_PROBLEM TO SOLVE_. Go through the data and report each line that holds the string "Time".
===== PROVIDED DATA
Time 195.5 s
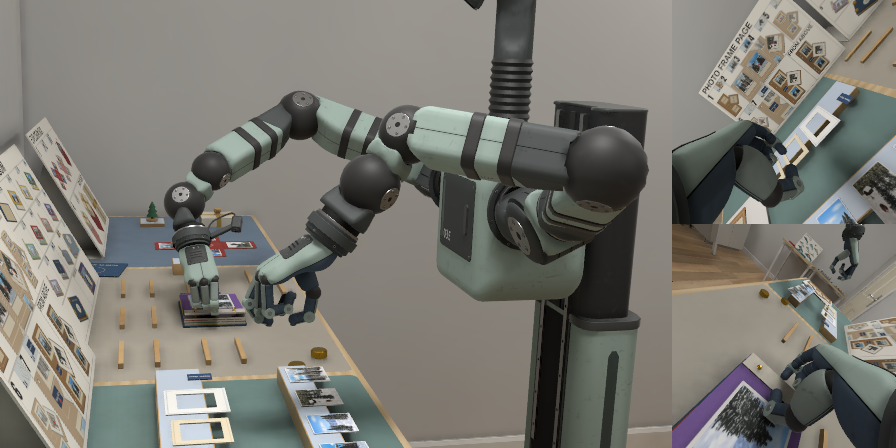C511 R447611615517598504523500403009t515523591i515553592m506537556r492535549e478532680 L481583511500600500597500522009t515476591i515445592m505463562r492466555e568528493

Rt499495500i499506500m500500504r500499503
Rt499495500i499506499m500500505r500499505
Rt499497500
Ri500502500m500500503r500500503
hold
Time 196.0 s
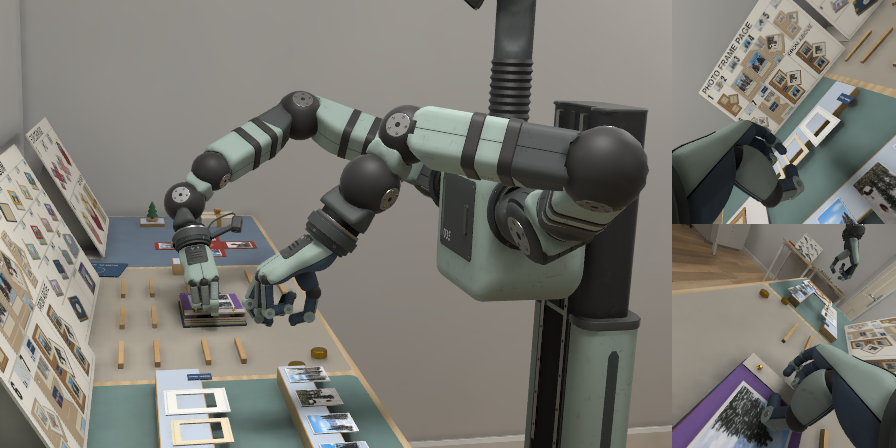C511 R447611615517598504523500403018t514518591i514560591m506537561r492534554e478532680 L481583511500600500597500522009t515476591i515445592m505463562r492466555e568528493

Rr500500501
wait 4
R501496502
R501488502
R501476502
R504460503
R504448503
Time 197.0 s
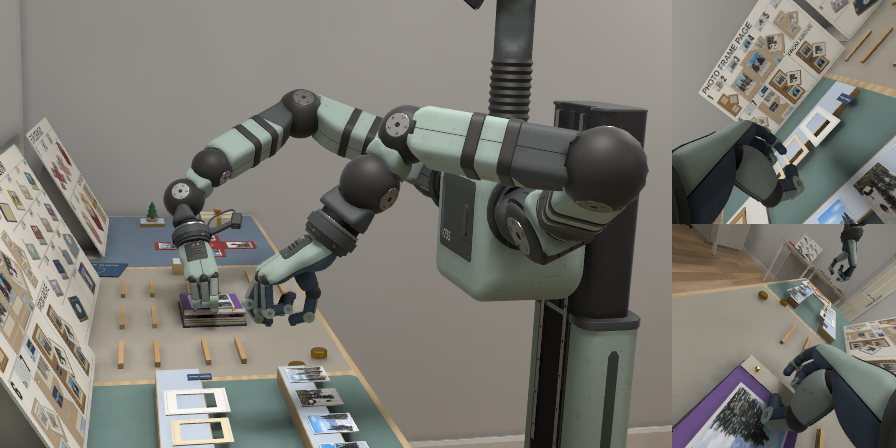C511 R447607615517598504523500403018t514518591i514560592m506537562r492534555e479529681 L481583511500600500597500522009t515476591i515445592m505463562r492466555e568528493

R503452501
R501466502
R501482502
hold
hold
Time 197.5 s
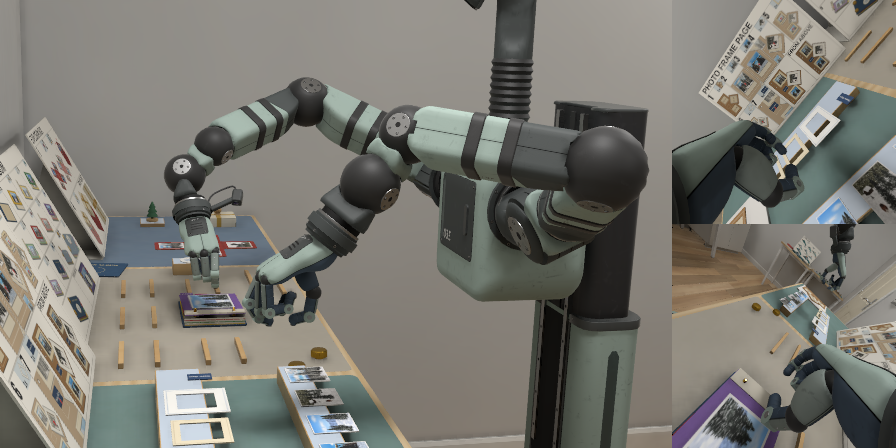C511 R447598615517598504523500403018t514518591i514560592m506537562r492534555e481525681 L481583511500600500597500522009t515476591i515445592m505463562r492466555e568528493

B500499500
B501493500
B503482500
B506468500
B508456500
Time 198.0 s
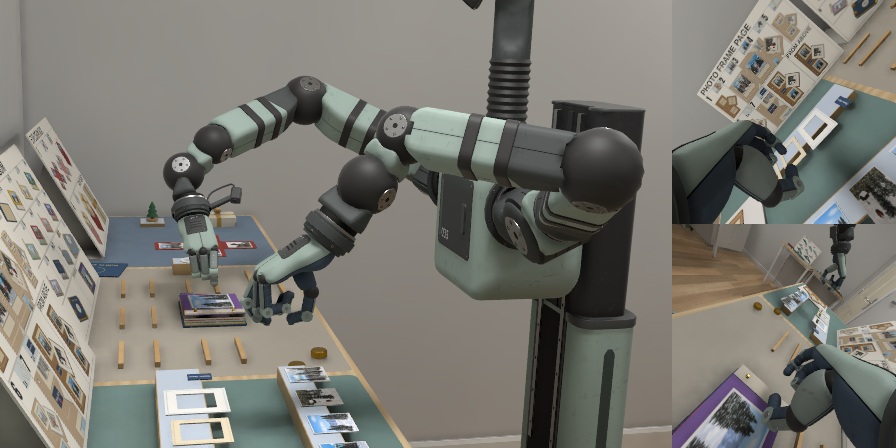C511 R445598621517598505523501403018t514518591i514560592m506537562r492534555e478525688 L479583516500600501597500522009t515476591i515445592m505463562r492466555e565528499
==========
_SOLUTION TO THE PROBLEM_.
Time 195.5 s
Time 196.0 s
Time 197.0 s
Time 197.5 s
Time 198.0 s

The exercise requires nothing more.